Thursday, June 11, 2009

Brains and Beauty

Has anybody here heard the country song "Carlene" by Phil Vassar? If not, click on the link and peruse the lyrics. Wouldn't you think by now the weary stereotype of smart girls being plain and dull would have faded away? The song's narrator was the quarterback, therefore one of the popular kids, although not much of a student in high school (another stereotype, the dumb jock, but that point isn't mentioned after the first line). He remembers Carlene, the valedictorian, only as "little miss four-point-oh" and the "whiz kid in horned rim glasses." He doesn't recognize her at first sight, as a gorgeous redhead in a sports car, until she takes the initiative to speak to him. Now, I'm not saying there's anything wrong with her using her intelligence and money to get herself a makeover into society's image of beauty. What exasperates me is that the narrator says she "surpassed everybody's expectations" because she's now a model on the cover of VOGUE. In other words, they expected her to excel academically (which she did, by earning a Ph.D.), so that's no big deal. Her great success consists of capitalizing on her physical appeal. Carlene the valedictorian isn't vindicated but simply replaced by Carlene the supermodel. The former quarterback, by the way, has succeeded by means of talent rather than physical attributes; he’s a singer on “country radio.”

When I tried to explain to my husband why this song bothers me, he didn't get it. He pointed out, quite rightly, that if her Ph.D. were in English lit and she had a career in teaching rather than modeling, she'd be driving a VW bug instead of a blue sports car. But couldn't she have a degree in a more lucrative field? Why couldn't the former quarterback be impressed that she's used her doctorate (for example) to become the multimillionaire CEO of a cutting-edge research and development company?

I don't have a personal axe to grind here. In addition to being "miss four-point-oh" in high school, although I was socially awkward, I was also pretty, and I had sufficient dates even though I wasn't part of the inner ring of popularity. (I didn't know I was pretty, of course; at five feet four and 113 pounds, thanks to the distorted body image taught to girls by American culture, I thought I was fat. But that's a whole nother topic.) Nevertheless, this song's wholesale endorsement of the cliche infuriates me.
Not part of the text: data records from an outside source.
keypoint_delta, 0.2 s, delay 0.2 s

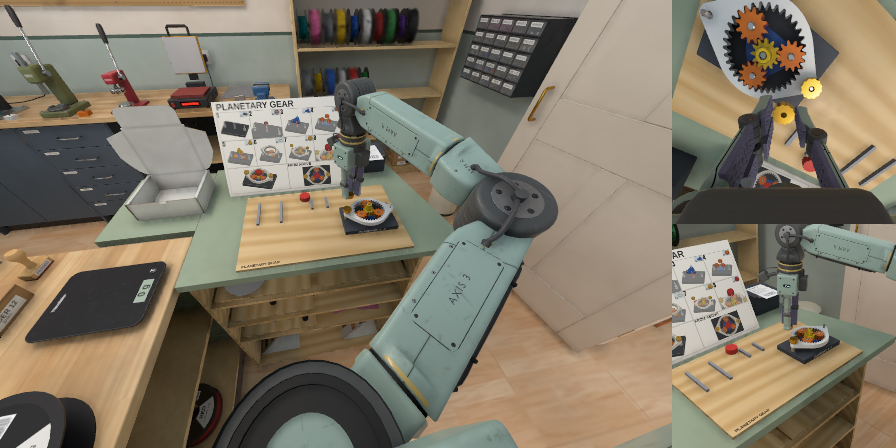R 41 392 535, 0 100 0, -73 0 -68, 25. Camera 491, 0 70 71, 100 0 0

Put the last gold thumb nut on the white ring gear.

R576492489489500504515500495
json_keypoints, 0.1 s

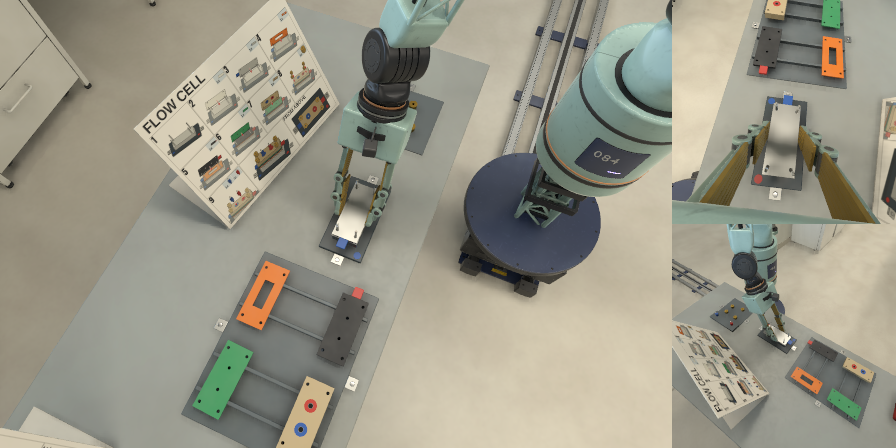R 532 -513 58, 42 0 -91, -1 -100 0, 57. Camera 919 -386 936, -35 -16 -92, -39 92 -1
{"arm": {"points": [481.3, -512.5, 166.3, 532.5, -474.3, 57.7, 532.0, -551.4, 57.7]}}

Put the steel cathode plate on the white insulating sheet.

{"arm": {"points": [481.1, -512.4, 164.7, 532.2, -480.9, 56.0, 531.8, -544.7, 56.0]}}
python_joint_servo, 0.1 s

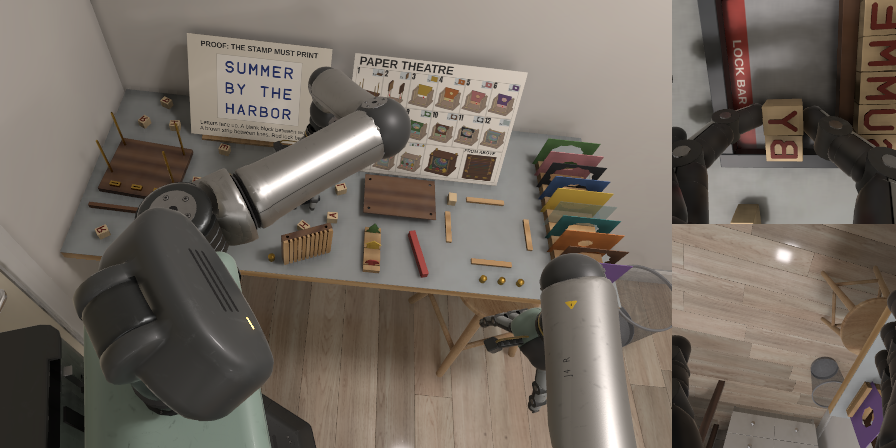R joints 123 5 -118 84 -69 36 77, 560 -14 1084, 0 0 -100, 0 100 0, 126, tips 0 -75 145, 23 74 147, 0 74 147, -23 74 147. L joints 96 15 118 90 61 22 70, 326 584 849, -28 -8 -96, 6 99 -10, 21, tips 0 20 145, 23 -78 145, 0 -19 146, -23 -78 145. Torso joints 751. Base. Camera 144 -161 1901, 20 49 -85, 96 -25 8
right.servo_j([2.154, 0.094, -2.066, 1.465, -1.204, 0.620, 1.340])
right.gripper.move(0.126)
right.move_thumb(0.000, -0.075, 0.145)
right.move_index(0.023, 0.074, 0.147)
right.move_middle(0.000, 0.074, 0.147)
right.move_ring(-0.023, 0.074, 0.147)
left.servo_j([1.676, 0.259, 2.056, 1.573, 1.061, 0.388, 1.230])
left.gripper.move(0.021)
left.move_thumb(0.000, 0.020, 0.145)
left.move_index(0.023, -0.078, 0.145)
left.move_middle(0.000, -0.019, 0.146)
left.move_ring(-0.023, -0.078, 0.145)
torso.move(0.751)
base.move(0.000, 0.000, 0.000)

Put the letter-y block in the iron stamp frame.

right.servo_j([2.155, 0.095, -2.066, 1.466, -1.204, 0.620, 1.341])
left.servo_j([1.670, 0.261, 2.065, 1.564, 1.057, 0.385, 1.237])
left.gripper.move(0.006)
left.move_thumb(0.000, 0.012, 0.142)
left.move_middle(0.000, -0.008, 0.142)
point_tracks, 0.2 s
I have a fantasy of an alien culture in which all young women from puberty until their wedding day wear the burqa, not as an instrument of oppression but as a feminist statement. Young men, unable to see any part of a girl's body except eyes and glimpses of hands (sure, those parts can be artificially adorned, but the scope for variation is much narrower than with face, hair, and figure), would have to pick their mates on the basis of such factors as intelligence, conversational wit, practical skills, and compassion. Etiquette would allow married women and unmarried mature ones—past the age of thirty, perhaps—to be free of the cover-up garments as a symbol of their freedom from having to worry about their appearance overshadowing their character (presumably because they'll be dealing with mature men, who should have developed better sense by then). Yep, fantasy.